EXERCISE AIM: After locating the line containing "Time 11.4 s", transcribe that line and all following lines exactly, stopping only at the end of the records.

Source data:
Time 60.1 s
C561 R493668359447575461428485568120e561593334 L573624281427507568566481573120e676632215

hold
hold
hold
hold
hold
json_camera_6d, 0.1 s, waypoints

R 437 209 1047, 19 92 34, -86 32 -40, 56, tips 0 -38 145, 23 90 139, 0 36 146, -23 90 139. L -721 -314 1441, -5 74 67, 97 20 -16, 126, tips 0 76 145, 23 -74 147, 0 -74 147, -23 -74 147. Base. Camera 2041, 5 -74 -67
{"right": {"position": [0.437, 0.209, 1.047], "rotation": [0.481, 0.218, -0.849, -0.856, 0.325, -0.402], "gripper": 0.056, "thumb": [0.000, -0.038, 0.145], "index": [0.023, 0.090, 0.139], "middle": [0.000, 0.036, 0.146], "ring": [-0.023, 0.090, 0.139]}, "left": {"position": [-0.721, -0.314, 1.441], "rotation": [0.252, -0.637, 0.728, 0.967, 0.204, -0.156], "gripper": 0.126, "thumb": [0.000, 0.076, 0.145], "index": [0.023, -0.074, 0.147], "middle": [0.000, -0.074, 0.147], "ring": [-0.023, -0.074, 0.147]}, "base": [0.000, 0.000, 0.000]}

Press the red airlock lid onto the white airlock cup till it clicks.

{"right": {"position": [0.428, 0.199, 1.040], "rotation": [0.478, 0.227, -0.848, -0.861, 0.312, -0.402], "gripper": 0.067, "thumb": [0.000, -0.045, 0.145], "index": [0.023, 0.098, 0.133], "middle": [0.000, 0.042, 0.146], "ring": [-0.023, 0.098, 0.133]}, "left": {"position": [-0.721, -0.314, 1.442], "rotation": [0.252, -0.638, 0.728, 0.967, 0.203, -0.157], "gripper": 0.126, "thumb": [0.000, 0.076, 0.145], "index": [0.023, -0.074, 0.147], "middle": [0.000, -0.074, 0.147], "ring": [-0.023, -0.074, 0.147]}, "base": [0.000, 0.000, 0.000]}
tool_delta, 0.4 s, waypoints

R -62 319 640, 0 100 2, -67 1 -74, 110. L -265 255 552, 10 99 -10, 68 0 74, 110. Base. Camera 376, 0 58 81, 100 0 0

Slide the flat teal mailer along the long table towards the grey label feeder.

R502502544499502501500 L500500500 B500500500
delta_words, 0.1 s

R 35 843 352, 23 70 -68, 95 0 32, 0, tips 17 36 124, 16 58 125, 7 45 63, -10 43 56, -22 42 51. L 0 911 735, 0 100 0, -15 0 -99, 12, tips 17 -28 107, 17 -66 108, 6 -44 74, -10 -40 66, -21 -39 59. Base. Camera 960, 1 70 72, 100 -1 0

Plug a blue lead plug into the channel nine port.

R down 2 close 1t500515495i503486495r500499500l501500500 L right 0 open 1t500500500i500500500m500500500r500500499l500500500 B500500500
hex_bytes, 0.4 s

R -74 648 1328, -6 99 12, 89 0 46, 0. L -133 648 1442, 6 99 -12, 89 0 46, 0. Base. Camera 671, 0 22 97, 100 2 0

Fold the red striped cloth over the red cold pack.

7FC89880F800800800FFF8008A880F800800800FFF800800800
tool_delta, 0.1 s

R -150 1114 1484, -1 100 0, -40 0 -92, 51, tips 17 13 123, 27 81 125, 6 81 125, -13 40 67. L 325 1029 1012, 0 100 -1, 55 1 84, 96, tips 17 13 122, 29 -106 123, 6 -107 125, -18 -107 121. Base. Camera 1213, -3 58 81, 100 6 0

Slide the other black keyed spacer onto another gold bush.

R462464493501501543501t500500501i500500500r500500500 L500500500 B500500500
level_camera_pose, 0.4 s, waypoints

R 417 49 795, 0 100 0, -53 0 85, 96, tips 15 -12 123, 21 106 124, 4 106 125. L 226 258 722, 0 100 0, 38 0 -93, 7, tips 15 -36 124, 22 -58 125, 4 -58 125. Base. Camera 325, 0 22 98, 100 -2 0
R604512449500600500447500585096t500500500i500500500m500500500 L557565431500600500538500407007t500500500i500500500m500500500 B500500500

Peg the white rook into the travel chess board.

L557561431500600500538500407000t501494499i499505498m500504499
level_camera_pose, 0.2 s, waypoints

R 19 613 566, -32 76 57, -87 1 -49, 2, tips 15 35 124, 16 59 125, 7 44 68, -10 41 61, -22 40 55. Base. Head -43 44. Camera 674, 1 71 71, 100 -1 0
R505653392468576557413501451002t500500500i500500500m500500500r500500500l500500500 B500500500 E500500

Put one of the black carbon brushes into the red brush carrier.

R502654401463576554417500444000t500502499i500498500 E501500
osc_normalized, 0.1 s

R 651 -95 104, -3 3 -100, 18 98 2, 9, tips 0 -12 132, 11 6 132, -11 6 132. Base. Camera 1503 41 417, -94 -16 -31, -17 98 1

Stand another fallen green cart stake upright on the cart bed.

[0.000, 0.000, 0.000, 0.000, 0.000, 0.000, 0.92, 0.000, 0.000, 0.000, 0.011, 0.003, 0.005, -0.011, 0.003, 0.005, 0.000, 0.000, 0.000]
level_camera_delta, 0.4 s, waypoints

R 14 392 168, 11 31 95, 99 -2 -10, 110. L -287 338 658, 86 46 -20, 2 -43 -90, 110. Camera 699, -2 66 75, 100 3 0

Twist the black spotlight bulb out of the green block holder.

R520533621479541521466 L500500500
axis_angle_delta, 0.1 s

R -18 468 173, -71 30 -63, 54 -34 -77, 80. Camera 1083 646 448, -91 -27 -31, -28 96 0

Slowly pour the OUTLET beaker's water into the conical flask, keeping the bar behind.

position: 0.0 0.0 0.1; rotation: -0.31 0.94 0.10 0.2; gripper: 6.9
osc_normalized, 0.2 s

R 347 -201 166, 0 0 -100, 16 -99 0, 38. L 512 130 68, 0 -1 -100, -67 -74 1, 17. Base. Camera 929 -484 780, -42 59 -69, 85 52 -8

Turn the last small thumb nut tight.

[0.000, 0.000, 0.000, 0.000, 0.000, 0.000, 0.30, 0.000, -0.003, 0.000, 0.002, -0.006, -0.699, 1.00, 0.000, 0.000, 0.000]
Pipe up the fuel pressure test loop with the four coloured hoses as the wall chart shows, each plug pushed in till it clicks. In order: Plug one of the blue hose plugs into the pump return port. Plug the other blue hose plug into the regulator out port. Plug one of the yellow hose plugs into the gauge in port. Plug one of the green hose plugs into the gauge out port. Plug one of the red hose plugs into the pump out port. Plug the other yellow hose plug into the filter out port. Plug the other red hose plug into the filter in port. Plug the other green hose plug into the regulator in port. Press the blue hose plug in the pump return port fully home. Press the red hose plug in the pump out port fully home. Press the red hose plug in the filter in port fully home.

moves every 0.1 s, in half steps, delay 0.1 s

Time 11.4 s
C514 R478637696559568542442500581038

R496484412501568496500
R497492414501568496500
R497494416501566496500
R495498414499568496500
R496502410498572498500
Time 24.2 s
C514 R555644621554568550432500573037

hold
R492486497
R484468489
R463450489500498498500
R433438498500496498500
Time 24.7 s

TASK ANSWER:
Time 11.4 s
C514 R478637696559568542442500581038

R496484412501568496500
R497492414501568496500
R497494416501566496500
R495498414499568496500
R496502410498572498500
Time 24.2 s
C514 R555644621554568550432500573037

hold
R492486497
R484468489
R463450489500498498500
R433438498500496498500
Time 24.7 s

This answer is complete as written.